Russ Ruedisueli, 53, is sitting in his office at Chrysler’s Technology Center in Auburn Hills, Michigan, although he’s the kind of guy who doesn’t sit so much as crouch, muscles tensed and twitching, as if he’s attached to a pair of unseen jumper cables beneath his desk. You’d figure the guy was in pain except for his perpetual smile.
“I remember when the original Viper got rolling [in 1989], and Bob Lutz [Chrysler president at that time] called a bunch of car-guy employees into the styling dome,” Ruedisueli reminisces. “He rolled the car in, started it up, and said to us, ‘So, who’s interested in being on this program?’ I was so geeked, I about fainted. But at the time, I was working on a different Chrysler program, and they wouldn’t let me go. It felt like a huge lost opportunity. To be in this position today, 20-some years later, having this second chance, well . . .”
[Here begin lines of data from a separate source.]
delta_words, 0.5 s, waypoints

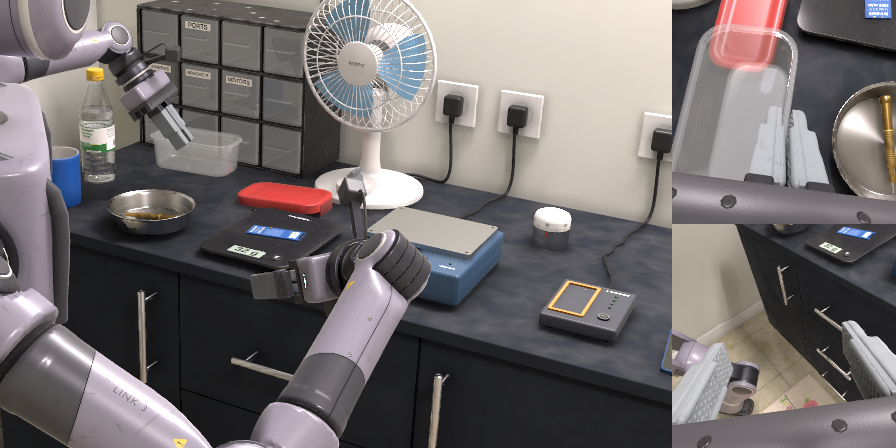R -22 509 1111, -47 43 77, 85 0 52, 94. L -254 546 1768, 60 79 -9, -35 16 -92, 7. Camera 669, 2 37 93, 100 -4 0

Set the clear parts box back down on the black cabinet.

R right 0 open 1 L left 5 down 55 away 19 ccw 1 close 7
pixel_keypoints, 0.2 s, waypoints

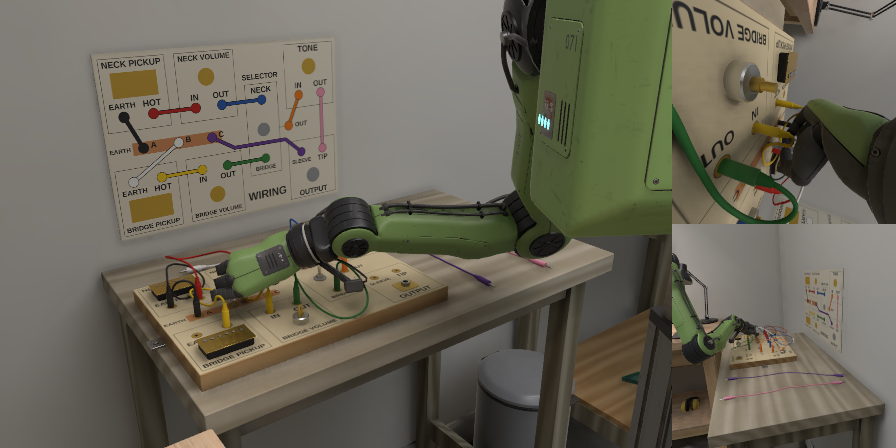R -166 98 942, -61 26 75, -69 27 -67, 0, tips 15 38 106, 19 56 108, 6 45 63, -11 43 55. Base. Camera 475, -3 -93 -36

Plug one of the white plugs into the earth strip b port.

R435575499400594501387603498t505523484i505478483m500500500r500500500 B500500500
Ruedisueli’s voice trails off and is replaced by a smile so big that his ears move. He involuntarily hoists his butt another few inches off his chair, and now his head hovers just below a shattered yellow nose cone from his Formula Ford, currently serving as office sculpture. “That’s a casualty of a Turn Eight brake check at Road America,” he explains.
In 2009, the SRT guys began sketching the Viper before the program was approveda practice usually forbidden. In the end, they incorporated the styling themes of three of the six final drawings. Ralph Gilles thinks theres a bit of Halle Berrys shape in the car. Is that weird?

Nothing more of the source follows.